After serving nearly a decade behind bars, Bonds was released in March 2011 and immediately began working again. The undeterred thespian will appear next alongside such mainstream stars as Emma Stone, Ryan Gosling, Sean Penn, Nick Nolte and Anthony Mackie in the upcoming period police drama, Gangster Squad. He’s also working on music and a clothing line, as well as a book and documentary about his life. Bonds’ dream may have been deferred but it’s definitely back on track. BlackEnterprise.com caught up with the actor to talk about what role faith plays in his life and entrepreneurial success.
What are the details of the crime that sent you to prison?
I went over to my auntie’s house to give her some money and her boyfriend was over there. I guess he had something that he was going through that I wasn’t unaware of, because for no provoked reason he came at me in an aggressive way. When I pulled up and got out my car, I left it running to go in for a moment, and I guess he was mad I had the music up. I don’t know, but something ticked him off and he put his hands on me and knocked me down. I got up and he knocked me down again. I went in the house grabbed a knife [and] he came at me again. I stabbed him one time and he died. I stayed there and tried to help him. I waited for the ambulance; they came and took him away. Then the police came. That’s what happened.
What were your thoughts when you realized the results of your actions and likely headed to prison?
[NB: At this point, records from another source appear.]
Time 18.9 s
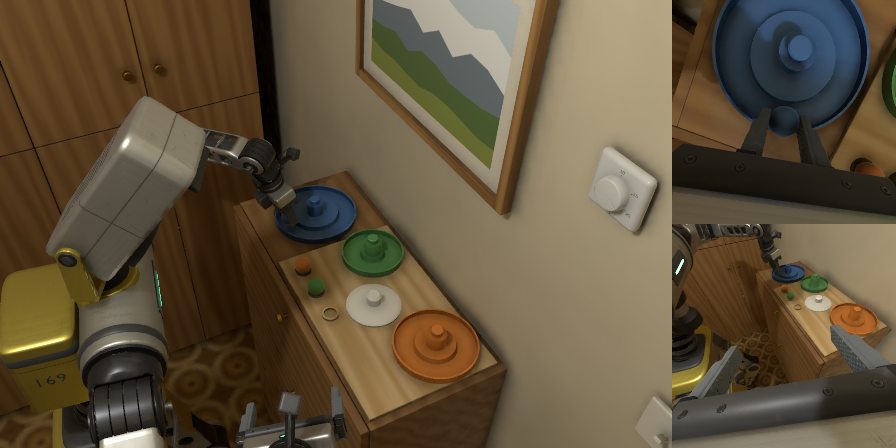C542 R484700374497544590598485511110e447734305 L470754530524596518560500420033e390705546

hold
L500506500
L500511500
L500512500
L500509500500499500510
It was crazy because when I went to prison I had just booked a movie with Denzel Washington. Denzel himself gave me the part, it was Antwone Fisher and I was excited to be living my dream. I was about to go to the next level and then all of a sudden I had to go down. At the time I didn’t understand why me and then after going through it, after enduring it and after the years you learn why. It’s something you can only understand after you’ve endured it. In a crazy way I needed that. I needed to be shut down. I needed to learn myself, I needed a place where I had to really open my eyes and wake up. That’s what incarceration afforded me the opportunity to do–wake up and check myself. We’re not perfect, however, I’m striving to be the best that I can be.
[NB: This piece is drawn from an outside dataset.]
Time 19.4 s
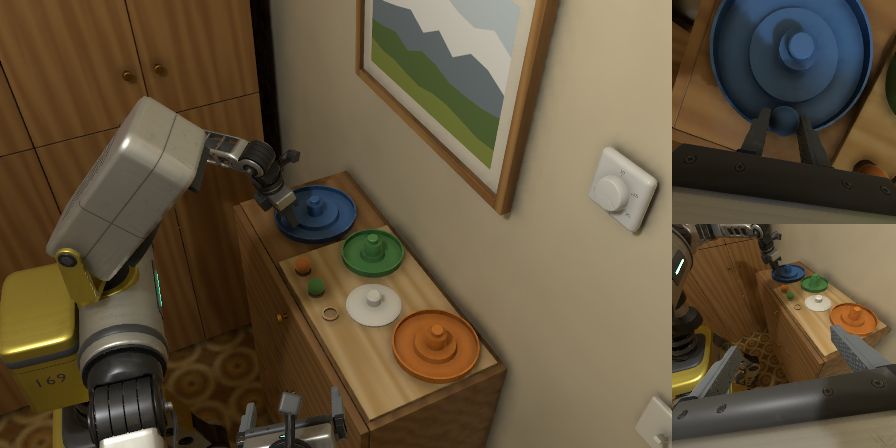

Coming from a world of red carpet premieres and flashing lights, how did you adjust to incarceration?
One of the things that kept me going and focused was getting out to my family and the people that stood by my side and life in general. There’s nothing alive in prison, it’s an absolute walking death. That motivated me even more to get out of there by any means necessary because I don’t see how people can give up in something like that place. Spirituality played a major role for me to want to get out of there. All the lights were off, phones were cut off and gates were locked. It’s just you and God and He talks to you. I don’t want to get religious but for me, just praying and enduring that made me know that I needed God. He’s first but the only way I can put Him first is to make sure I’m right. He can’t be first if you ain’t right so I learned so much about my spirituality and my inner strength and the God within me, so that’s what I discovered.